Introducing DI-toolkit
DI-toolkit is a versatile and user-friendly utility package designed for the OpenDILab projects. It offers several helpful tools that enhance the functionalities for developers who work with data, logging, and documentation generation. This toolkit is widely beneficial for those who require a straightforward yet efficient toolkit to boost their project productivity.
Core Utilities
-
ditk.logging: This module offers an easy-to-use logging system. It has a similar interface to Python's native logging module. This means developers can adapt it into their existing projects by simply changing the import statement from
import logging
tofrom ditk import logging
. -
ditk.annotated: This is a script for generating annotated documentation, making it easier for developers to create clear and well-documented codebases. It can automatically generate HTML documents from Python source code.
-
ditk.tensorboard: A utility designed to extract and visualize data from TensorBoard log files. It includes a plotting utility,
ditk.tensorboard.plot
, which developers can use to create comprehensive visual reports from their data.
Installation
DI-toolkit is conveniently available via PyPI, allowing users to install it directly using pip:
pip install DI-toolkit
Alternatively, users can install it from the latest source code on GitHub:
git clone https://github.com/opendilab/DI-toolkit.git
cd di-toolkit
pip install . --user
Getting Started
Logging with ditk.logging: Its functionality is nearly identical to Python's built-in logging, making it intuitive to use. For example:
from ditk import logging
if __name__ == '__main__':
logging.try_init_root(logging.INFO)
logging.info('This is info')
logging.warning('This is a warning with integer 233')

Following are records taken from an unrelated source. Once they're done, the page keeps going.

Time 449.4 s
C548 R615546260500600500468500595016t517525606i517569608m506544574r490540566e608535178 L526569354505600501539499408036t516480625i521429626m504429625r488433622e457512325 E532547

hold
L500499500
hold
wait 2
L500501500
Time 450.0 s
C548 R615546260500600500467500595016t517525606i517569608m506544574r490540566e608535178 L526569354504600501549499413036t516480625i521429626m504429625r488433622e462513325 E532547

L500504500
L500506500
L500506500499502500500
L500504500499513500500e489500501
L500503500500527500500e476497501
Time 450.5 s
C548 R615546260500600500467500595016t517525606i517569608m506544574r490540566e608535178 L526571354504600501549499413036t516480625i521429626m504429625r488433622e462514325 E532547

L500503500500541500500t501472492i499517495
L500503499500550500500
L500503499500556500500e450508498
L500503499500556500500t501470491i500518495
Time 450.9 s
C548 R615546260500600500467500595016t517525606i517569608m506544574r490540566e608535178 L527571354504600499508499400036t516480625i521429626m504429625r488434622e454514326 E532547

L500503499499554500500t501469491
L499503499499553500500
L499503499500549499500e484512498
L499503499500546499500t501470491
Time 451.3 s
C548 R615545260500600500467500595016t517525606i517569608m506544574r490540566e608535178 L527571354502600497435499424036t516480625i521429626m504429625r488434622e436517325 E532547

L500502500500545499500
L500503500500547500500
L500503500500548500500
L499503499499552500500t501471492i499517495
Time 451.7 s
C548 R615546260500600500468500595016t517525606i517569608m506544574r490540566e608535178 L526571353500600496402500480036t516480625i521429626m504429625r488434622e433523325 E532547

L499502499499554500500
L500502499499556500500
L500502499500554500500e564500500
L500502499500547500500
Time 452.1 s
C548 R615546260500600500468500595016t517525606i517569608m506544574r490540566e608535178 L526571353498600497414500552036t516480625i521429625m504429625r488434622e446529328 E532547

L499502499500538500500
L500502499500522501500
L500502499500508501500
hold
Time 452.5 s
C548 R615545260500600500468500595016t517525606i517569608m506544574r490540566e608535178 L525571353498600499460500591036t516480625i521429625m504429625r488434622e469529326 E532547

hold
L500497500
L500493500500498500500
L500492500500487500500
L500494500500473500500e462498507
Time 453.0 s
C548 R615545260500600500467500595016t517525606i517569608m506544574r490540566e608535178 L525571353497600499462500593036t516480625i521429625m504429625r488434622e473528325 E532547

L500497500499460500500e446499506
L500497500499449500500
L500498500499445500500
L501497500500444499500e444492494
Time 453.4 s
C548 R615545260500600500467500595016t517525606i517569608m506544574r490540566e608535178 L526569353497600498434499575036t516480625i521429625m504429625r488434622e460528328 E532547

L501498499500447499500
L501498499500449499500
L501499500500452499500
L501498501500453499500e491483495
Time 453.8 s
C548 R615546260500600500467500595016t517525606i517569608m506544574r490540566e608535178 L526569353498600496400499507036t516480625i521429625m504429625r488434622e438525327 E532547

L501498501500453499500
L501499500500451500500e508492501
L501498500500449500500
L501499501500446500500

logging.error('This is an error with string \'233\'.')
try:
_ = 1 / 0
except ZeroDivisionError as err:
logging.exception(err)
Generating Documentation with ditk.annotated: This script facilitates the creation of detailed and stylistic HTML documentation directly from Python files. Users can utilize command line options to specify input files, output directories, and even document language:
python -m ditk.doc.annotated create -i ditk/doc/annotated/ppo.py -o my_doc/index.html -L zh
Plotting with ditk.tensorboard: Easily generate multi-seed multi-algorithm benchmark plots:
import matplotlib.pyplot as plt
import seaborn as sns
from ditk.tensorboard.plots import tb_create_range_plots
sns.set()
tb_create_range_plots(
'test/testfile/pong_tb', # directory of tensorboard log
xname='step',
yname='evaluator_step/reward_mean',
)
plt.show()
Contribution and License
DI-toolkit is open to contributions which are welcomed to enhance its logic and system designs. Contributors can refer to the project's CONTRIBUTING.md
for guidance. The toolkit is released under the Apache 2.0 license, ensuring it is free and open to use by the community.
This toolkit is an excellent resource for developers looking to streamline their workflow and improve the efficiency of their projects. Its simple installation process and set of easy-to-learn utilities make it a must-have for data scientists and developers alike.